As I wait for my mum to arrive (having just landed at Newark) I contemplate the shared arrival of fresh supplies of British snack food. I just made a leek pie following a Floyd (British TV chef) recipe that relies on having the best tasting butter, not the weird foamy/waxy yellow substance that claims to be butter in American supermarkets. Consequently it tasted a bit weird, to say the least. It’s things like this that can really get to me sometimes – why is it so different? How much variation can you put into making butter? I suspect the American substance has never even been near a cow, let alone anything as wonderfully unhealthy as cream. Although I am sure that whatever faux-cream substitute has been used is infinitely worse for you than simple cream.

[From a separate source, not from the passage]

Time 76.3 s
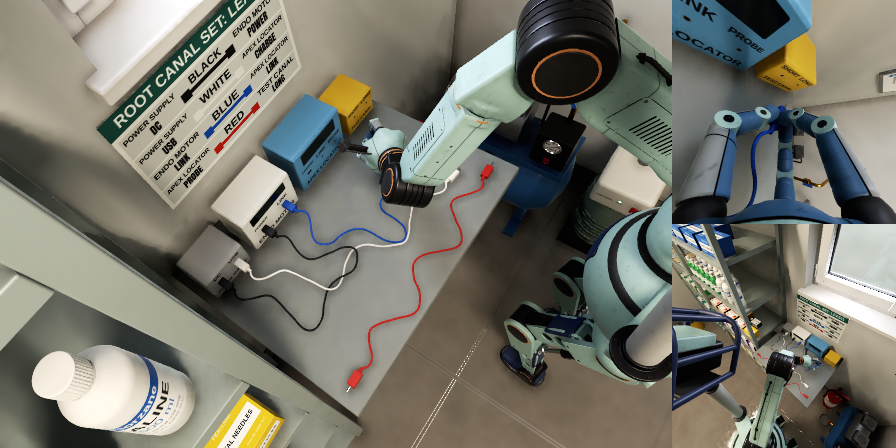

Even with the crappy butter I had a lot of fun cooking, though I seriously need to practice at making pastry before my next attempts! Plus I need to get hold of some scales so I don’t make approximations that are so far off. Working from a non-beginner’s cookbook was also interesting. Sizes were not fully specified and entire steps were left out. Instructions like “make the pastry” don’t really help when you’ve no clue where to start. This is in stark contrast to most books on computer languages which seem to always start with an explanation of the most extreme basics – the cooking equivalent of “carefully open the salt container, measure out 0.5 cubic centimetres of salt and sprinkle evenly over the surface” rather than “add a pinch of salt”.
Last night I ended a week of not drinking with a few glasses of wine and a superb blue sky martini in Marions on Bowery. The drinks there are amazing and very cheap ($6) but the food doesn’t live up to the same standard unfortunately. Having written my last plea for a loss in weight I seem to be fully ignoring it and going full steam ahead to bloat-dom. Sigh. Why are New York restaurants so nice??